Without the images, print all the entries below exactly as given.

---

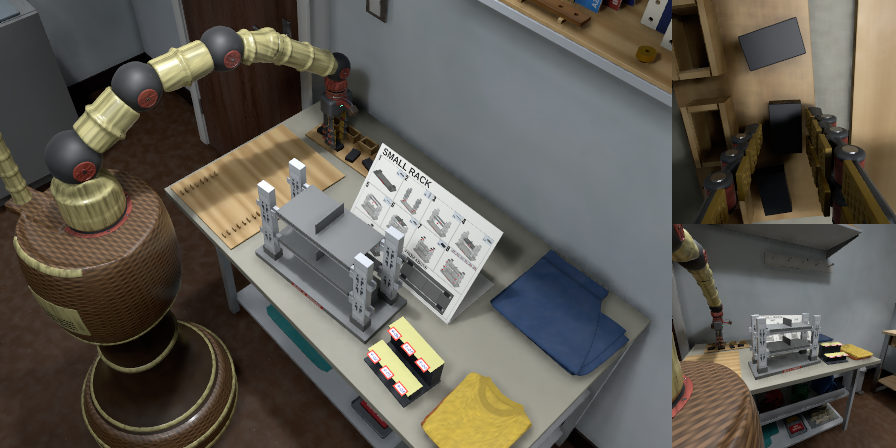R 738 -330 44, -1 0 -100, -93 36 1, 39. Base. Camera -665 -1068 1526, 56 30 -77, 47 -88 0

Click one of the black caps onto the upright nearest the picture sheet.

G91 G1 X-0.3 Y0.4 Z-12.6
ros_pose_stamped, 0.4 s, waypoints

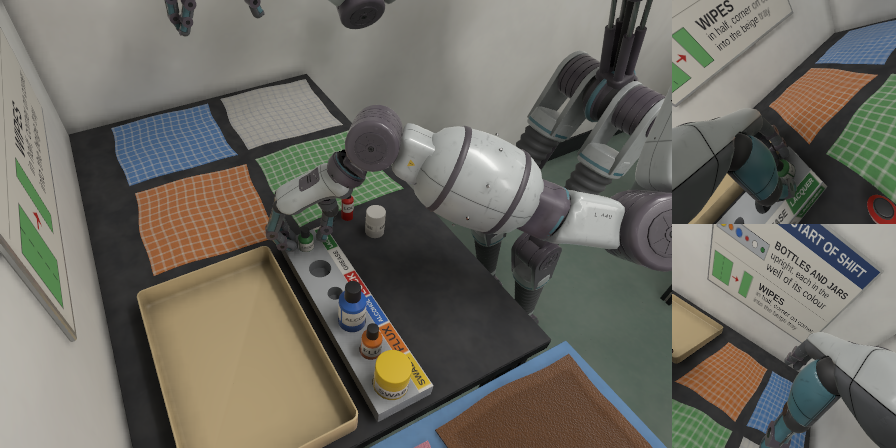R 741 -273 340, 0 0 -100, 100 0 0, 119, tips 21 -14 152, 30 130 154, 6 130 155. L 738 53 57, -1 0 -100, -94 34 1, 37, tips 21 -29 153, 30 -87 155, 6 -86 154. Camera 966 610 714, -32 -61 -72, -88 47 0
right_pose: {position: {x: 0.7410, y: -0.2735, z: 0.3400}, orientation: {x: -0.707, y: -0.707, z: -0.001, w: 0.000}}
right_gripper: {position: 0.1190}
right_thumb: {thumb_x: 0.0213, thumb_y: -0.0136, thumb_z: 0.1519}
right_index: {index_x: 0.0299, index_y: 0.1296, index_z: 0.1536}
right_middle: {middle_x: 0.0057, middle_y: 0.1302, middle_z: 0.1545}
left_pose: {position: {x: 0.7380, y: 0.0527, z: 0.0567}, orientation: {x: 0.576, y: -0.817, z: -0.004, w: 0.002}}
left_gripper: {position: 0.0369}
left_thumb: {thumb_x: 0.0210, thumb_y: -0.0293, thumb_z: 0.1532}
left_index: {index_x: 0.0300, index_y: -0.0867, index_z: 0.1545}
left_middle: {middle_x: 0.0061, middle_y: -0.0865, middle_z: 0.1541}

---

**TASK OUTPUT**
R 738 -330 44, -1 0 -100, -93 36 1, 39. Base. Camera -665 -1068 1526, 56 30 -77, 47 -88 0

Click one of the black caps onto the upright nearest the picture sheet.

G91 G1 X-0.3 Y0.4 Z-12.6
ros_pose_stamped, 0.4 s, waypoints

R 741 -273 340, 0 0 -100, 100 0 0, 119, tips 21 -14 152, 30 130 154, 6 130 155. L 738 53 57, -1 0 -100, -94 34 1, 37, tips 21 -29 153, 30 -87 155, 6 -86 154. Camera 966 610 714, -32 -61 -72, -88 47 0
right_pose: {position: {x: 0.7410, y: -0.2735, z: 0.3400}, orientation: {x: -0.707, y: -0.707, z: -0.001, w: 0.000}}
right_gripper: {position: 0.1190}
right_thumb: {thumb_x: 0.0213, thumb_y: -0.0136, thumb_z: 0.1519}
right_index: {index_x: 0.0299, index_y: 0.1296, index_z: 0.1536}
right_middle: {middle_x: 0.0057, middle_y: 0.1302, middle_z: 0.1545}
left_pose: {position: {x: 0.7380, y: 0.0527, z: 0.0567}, orientation: {x: 0.576, y: -0.817, z: -0.004, w: 0.002}}
left_gripper: {position: 0.0369}
left_thumb: {thumb_x: 0.0210, thumb_y: -0.0293, thumb_z: 0.1532}
left_index: {index_x: 0.0300, index_y: -0.0867, index_z: 0.1545}
left_middle: {middle_x: 0.0061, middle_y: -0.0865, middle_z: 0.1541}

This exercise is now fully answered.